Che dire poi dei soldati dell’esercito Usa che hanno iniziato a usare i social network foto in divisa con i volti coperti da un cartello in cui si legge un messaggio, quasi sempre lo stesso: «”Non mi sono arruolato per servire Al Qaeda nella guerra civile siriana”.
“Non mi sono arruolato per uccidere i poveri per i ricchi. No alla guerra in Siria”.
“Obama, non mi schiererò per combattere i tuoi ribelli di Al Qaida in Siria. Svegliatevi gente”. Un modo semplice per lanciare un messaggio di disaccordo al presunto sostegno economico americano fornito ai ribelli.
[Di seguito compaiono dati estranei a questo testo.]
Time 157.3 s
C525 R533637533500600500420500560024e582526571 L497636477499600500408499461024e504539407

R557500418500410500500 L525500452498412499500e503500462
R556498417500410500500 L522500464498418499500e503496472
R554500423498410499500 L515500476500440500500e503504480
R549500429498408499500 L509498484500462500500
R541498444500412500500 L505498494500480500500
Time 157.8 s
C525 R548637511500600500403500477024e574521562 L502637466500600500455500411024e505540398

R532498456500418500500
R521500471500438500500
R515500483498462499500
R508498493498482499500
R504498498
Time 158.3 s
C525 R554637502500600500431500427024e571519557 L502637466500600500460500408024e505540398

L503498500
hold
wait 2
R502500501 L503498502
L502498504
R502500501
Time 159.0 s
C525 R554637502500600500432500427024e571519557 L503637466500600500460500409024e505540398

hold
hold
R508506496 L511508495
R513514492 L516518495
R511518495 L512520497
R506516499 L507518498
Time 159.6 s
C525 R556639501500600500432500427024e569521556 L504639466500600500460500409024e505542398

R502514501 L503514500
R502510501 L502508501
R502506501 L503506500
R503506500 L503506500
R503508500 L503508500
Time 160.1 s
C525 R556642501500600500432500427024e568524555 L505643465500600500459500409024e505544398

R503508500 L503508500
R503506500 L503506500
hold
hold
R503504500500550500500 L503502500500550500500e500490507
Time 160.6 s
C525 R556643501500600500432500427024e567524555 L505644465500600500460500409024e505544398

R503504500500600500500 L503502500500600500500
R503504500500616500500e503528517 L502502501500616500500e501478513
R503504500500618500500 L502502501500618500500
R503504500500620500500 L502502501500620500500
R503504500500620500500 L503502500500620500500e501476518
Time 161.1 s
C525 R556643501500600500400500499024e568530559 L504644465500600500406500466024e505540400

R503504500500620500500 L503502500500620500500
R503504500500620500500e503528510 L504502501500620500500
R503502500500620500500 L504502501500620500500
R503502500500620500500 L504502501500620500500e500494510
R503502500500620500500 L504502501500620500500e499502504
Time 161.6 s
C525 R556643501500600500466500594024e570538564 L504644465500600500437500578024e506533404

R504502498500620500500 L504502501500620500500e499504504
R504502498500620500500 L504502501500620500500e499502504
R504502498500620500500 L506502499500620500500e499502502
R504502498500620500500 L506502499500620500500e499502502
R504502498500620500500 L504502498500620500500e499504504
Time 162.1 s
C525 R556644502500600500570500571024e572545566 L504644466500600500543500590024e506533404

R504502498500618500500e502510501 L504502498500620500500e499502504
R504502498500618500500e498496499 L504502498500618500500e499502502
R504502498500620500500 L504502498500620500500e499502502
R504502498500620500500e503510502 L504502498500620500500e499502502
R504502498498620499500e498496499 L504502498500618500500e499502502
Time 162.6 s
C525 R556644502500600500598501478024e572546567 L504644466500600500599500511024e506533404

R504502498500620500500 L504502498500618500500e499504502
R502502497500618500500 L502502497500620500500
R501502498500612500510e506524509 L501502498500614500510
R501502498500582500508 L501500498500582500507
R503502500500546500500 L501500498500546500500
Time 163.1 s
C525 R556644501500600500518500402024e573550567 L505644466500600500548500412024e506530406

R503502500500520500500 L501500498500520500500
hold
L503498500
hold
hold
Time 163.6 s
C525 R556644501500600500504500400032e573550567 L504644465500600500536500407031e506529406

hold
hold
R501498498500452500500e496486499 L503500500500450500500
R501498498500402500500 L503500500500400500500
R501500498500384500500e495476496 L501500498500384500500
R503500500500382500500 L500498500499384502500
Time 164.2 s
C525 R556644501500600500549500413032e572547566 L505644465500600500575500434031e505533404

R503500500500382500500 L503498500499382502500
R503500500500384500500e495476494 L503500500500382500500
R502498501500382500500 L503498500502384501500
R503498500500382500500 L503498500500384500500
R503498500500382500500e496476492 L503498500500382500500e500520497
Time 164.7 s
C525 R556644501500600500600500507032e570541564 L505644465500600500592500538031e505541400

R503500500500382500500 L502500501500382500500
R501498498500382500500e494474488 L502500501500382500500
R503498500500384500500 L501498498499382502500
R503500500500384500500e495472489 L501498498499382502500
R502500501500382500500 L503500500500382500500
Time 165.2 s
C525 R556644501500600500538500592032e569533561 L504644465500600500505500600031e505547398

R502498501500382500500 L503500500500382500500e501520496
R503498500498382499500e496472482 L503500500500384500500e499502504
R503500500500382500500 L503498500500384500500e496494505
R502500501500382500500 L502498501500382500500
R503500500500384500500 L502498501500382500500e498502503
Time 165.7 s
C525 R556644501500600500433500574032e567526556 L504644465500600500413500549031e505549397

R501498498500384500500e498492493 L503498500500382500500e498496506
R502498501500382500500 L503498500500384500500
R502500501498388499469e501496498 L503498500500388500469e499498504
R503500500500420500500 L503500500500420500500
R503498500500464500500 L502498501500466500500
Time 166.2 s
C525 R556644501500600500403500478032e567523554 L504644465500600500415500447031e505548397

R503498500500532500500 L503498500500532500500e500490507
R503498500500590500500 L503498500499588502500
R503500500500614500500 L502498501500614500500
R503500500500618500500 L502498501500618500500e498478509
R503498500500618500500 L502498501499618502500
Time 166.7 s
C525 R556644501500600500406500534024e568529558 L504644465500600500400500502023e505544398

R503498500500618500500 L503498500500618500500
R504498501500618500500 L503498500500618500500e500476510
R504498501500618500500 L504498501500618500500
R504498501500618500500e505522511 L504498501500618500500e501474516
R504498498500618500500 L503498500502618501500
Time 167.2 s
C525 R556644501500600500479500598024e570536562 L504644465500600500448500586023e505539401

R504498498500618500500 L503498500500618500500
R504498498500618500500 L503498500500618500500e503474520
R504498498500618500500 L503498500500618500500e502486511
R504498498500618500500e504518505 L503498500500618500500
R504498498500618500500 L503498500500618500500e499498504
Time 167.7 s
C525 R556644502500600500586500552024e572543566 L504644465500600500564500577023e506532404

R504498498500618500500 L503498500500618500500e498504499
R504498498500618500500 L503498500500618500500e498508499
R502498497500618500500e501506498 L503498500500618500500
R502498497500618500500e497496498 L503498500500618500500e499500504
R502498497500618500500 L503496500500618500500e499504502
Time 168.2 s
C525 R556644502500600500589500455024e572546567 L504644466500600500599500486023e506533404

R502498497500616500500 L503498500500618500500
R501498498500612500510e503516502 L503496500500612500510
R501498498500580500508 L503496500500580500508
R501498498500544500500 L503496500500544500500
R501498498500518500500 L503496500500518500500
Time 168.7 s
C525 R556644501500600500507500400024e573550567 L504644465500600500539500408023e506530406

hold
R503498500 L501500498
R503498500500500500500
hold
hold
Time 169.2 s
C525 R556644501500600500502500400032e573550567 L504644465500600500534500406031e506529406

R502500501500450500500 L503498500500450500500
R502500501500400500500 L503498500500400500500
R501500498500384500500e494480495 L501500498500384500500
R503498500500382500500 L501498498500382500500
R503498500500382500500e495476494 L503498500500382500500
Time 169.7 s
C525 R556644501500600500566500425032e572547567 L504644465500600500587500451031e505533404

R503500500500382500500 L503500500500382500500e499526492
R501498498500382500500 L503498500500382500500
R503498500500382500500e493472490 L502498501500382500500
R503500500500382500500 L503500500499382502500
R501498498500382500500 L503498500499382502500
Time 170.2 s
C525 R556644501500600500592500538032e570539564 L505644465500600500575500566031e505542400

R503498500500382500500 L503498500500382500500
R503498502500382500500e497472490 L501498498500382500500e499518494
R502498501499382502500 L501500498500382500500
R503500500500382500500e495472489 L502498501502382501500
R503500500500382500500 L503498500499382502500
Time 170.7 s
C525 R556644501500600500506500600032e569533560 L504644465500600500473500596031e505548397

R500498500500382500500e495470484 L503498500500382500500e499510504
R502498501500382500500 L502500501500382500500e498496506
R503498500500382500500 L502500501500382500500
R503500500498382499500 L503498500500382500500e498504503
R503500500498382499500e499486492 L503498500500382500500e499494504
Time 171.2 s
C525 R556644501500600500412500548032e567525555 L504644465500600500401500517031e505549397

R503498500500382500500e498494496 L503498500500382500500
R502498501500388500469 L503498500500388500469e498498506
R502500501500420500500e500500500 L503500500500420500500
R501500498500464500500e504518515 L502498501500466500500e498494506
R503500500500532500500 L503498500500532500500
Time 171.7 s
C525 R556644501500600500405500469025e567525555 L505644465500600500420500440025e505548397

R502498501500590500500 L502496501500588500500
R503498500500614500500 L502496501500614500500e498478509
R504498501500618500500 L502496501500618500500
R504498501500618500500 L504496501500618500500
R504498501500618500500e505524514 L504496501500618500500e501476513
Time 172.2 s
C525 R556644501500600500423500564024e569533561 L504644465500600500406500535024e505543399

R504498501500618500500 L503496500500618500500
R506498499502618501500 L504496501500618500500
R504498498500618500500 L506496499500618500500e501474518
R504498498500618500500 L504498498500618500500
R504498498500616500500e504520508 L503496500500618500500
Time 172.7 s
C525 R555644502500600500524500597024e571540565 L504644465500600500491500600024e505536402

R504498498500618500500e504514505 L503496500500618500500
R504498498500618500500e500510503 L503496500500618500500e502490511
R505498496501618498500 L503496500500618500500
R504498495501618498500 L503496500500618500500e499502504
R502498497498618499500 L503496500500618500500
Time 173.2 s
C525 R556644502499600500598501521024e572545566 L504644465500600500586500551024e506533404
Insomma per Obama la strada che conduce al Medio Oriente stavolta è davvero tortuosa, auspico che tutto ciò possa davvero far tacere le armi e provare a ricostruire un programma di rientro della crisi della regione che possa riportare gli ormai milioni di profughi a casa. La destabilizzazione del Medio Oriente in questo momento sarebbe davvero molto dannosa per l’intera comunità internazionale e per la stessa economia; ad arricchirsi in una nuova guerra sarebbero davvero solo i produttori di armi, come ha voluto sottolineare anche il pontefice ieri all’Angelus, o forse è questo davvero l’unico pretesto, come già accaduto in passato, di puntare sulla guerra per uscire dalla crisi che attanaglia gli Stati Uniti?